В глазах Елены не прозвучал вопрос – каких? Дела дьяка Курицына были столь обширны, что женского ума как бы и не касались. Однако, позволь себе Курицын откровенничать на этот раз, она бы все поняла и приняла размышления дьяка близко к сердцу.

Когда Иван отдавал дочь Елену в Литву, то в расчеты его меньше всего входила счастливая жизнь супругов. Любить мужа жена обязана, это всякий знает, но не настолько, чтоб ради него забыть отчизну свою, отца и нужды государства Московского. Иван поставил на дочь, как на кречета в охоте, как на бойка-петуха, прости, Господи. Елена должна была стать своим человеком во вражеском стане и доносить о каждой мысли мужа, о каждом его намерении. Более того, царь замыслил окружить дочь русским штатом, чтоб были рядом с дочерью мудрые и умелые соглядатаи.

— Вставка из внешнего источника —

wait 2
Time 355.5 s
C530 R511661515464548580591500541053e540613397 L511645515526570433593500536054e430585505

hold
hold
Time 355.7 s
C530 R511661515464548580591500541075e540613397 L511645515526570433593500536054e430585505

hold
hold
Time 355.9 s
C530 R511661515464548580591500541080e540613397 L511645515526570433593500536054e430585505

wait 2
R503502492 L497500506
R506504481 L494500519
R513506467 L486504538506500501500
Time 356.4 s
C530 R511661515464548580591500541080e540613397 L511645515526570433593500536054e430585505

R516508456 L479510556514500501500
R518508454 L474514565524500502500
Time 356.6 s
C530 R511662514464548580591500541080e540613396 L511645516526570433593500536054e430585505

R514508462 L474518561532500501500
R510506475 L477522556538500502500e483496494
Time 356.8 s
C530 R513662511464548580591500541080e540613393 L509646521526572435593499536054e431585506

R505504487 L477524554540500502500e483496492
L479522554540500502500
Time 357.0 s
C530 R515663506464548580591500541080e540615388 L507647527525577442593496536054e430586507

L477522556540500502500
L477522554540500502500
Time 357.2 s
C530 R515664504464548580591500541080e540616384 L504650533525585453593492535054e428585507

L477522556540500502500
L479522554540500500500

Если Елена умом не все объемлет, то толковый человек сообразит послать в роковой час нужную грамотку государю Московскому.

И вдруг посол Петряшкович после недостойного, невразумительного приветствия заявляет Ивану, что, де, ты, государь, хотел оставить при дочери своей на первое время, пока она не обвыкнет к новой жизни, несколько твоих бояр и детей боярских.

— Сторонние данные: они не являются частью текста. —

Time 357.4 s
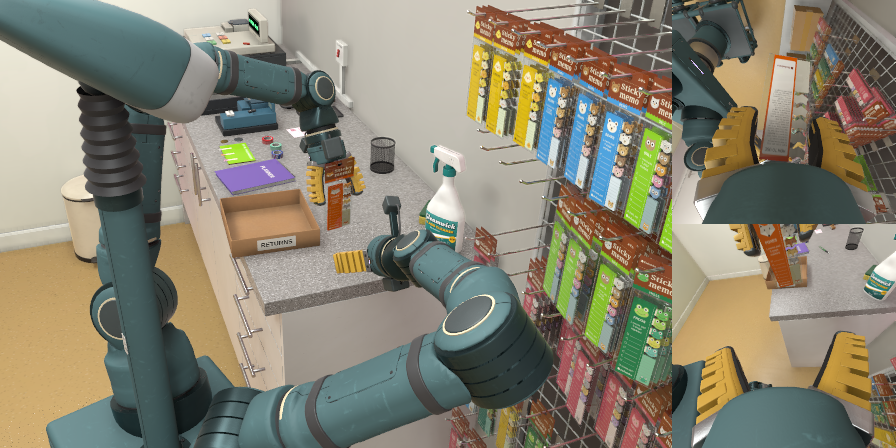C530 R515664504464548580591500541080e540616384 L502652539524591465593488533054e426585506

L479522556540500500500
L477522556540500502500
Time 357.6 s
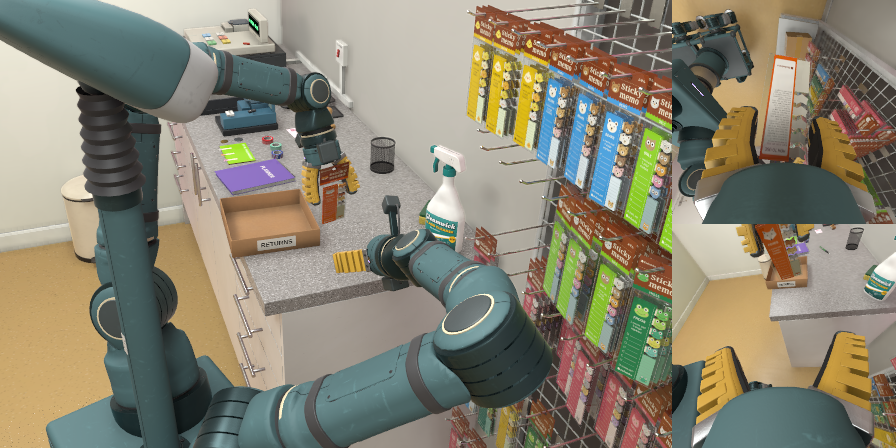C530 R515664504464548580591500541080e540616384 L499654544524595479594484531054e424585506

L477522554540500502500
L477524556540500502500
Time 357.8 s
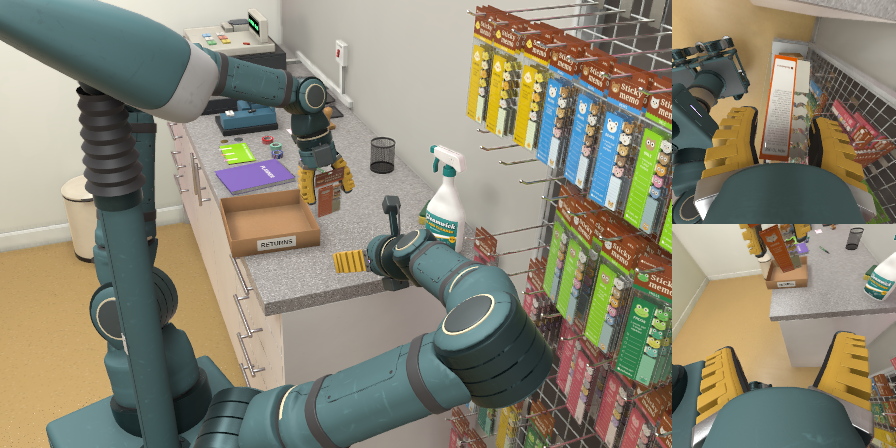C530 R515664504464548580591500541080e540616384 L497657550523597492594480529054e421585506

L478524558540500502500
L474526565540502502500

– Именно, это и договором предусмотрено.

– Согласуясь с твоим желанием, мы оставили их на какое-то время, но не на всю же жизнь! – здесь голос посла дал слабину, в нем прозвучала неприкрытая обида. – Теперь княгиня попривыкла к новому жилью и положению. Пребывает она в здравии и счастии, и пора бы уже боярам твоим и слугам отбыть в Московию. Мой господин, Великий князь Литовский и Русский, говорит: «В Литве, слава Богу, есть кому служить княгине. Стоит ей только слово сказать, все будет тут же выполнено. Приказ дочери вашей свят. Она великая княгиня наша».

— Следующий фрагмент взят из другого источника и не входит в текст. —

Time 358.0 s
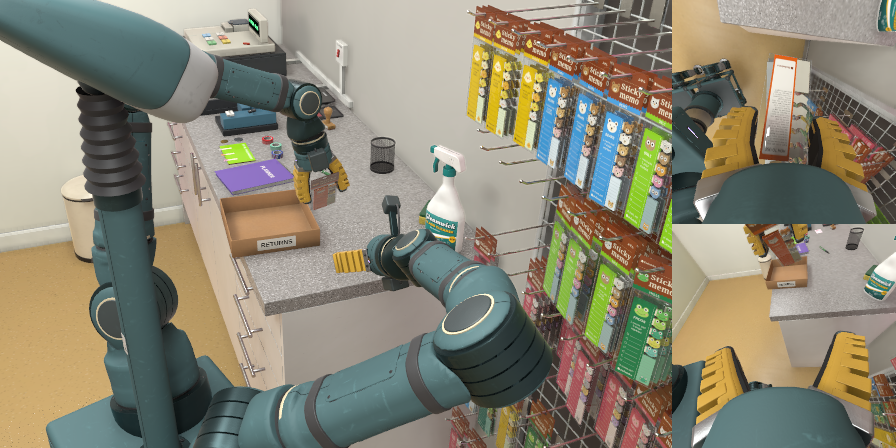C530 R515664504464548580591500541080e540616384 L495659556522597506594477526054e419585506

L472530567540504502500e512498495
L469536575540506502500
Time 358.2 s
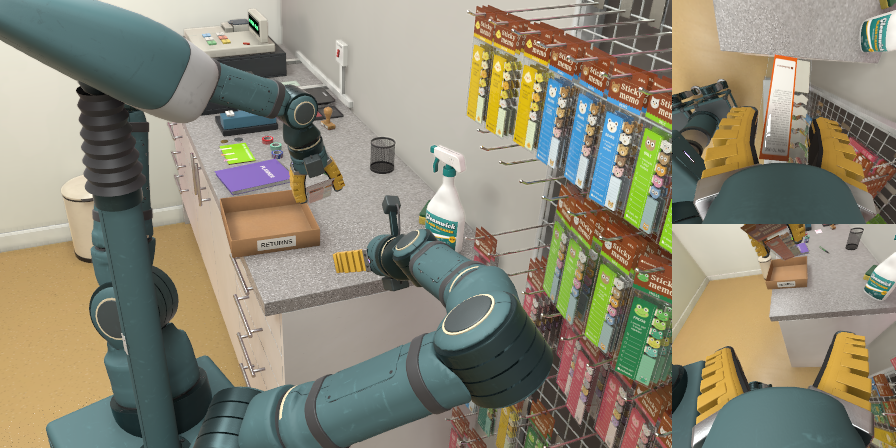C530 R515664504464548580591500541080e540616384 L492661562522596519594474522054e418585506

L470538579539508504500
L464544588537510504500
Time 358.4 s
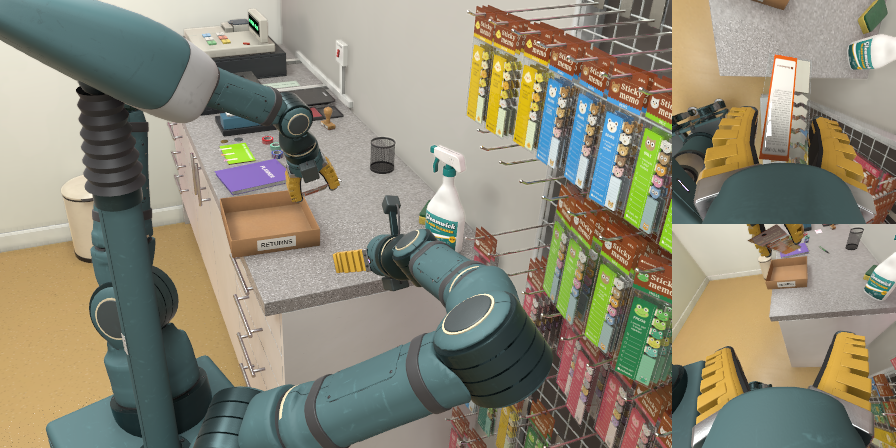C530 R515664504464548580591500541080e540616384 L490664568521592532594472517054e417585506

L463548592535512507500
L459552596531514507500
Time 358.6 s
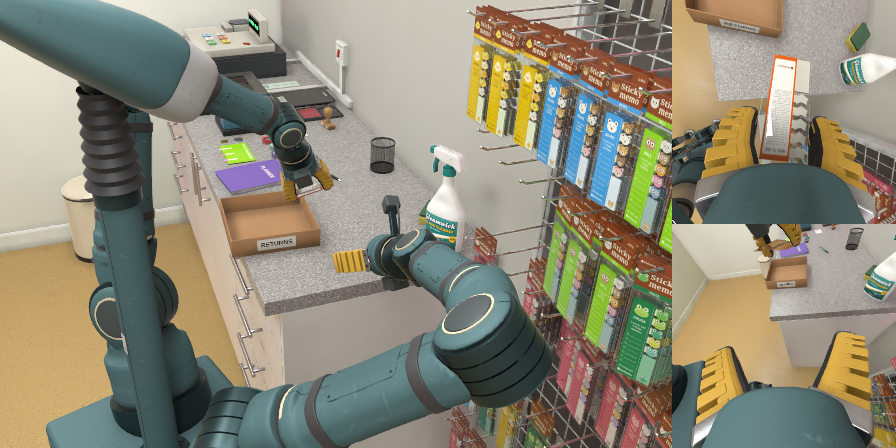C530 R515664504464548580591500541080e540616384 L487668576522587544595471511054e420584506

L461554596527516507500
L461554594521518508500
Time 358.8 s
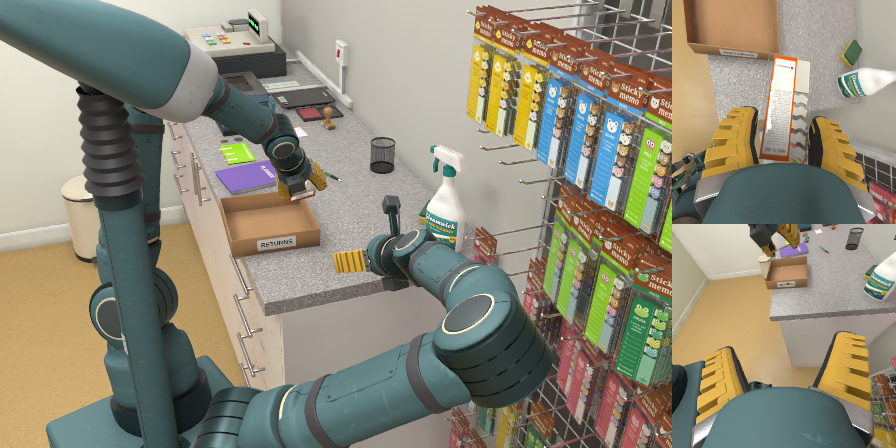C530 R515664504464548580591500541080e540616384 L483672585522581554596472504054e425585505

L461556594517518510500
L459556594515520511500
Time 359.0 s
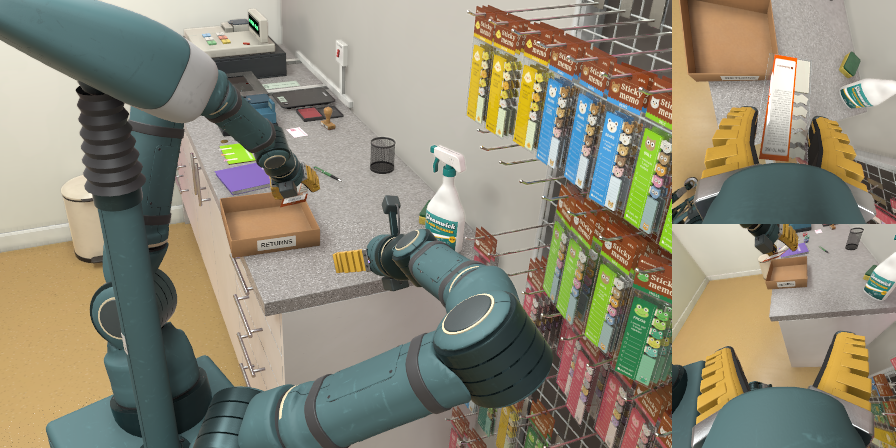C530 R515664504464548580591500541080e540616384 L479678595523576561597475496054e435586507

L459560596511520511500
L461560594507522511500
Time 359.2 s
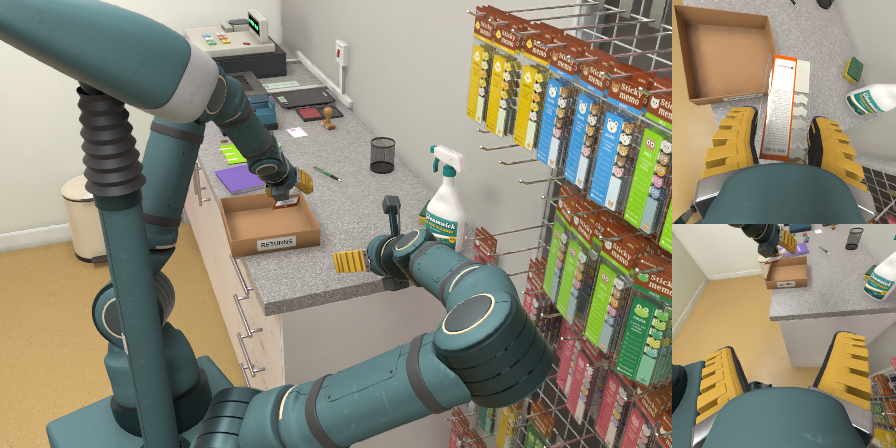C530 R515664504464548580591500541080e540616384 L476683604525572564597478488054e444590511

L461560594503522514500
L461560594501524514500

Государь Иван выслушал заявление посла молча, только брови насупил, приспустил веки, и глаза стали как щелочки. И щелочки эти глядели поверх посла, словно пытались досмотреться до далекой Литвы и узреть, что там происходит на самом деле.

Петряшкович выждал подобающую важному приему паузу и продолжил свои речи. Теперь посол щедро подливал елей в каждую фразу и кланялся поминутно, но весь вид Ивана говорил, что речи эти он находит дерзкими.

– Ты, великий царь, просил поставить для дочери своей новую церковь греческой веры на переходах, подле ее хором, но князь великий Александр говорит, что пункт сей попал в брачный договор по недомыслию послов наших, а потому передает, что князья наши и паны имеют записи от предков наших, чтоб церквей греческого закона в Литве не прибавлять. А посему старый закон нарушать не годится, – он передохнул и продолжал: – Для великой княгини Елены в Вильне есть греческая церковь. Она стоит совсем близко от княжеских покоев и, если ее милость захочет идти в церковь конно или пеше, ей тут же будут предоставлены слуги.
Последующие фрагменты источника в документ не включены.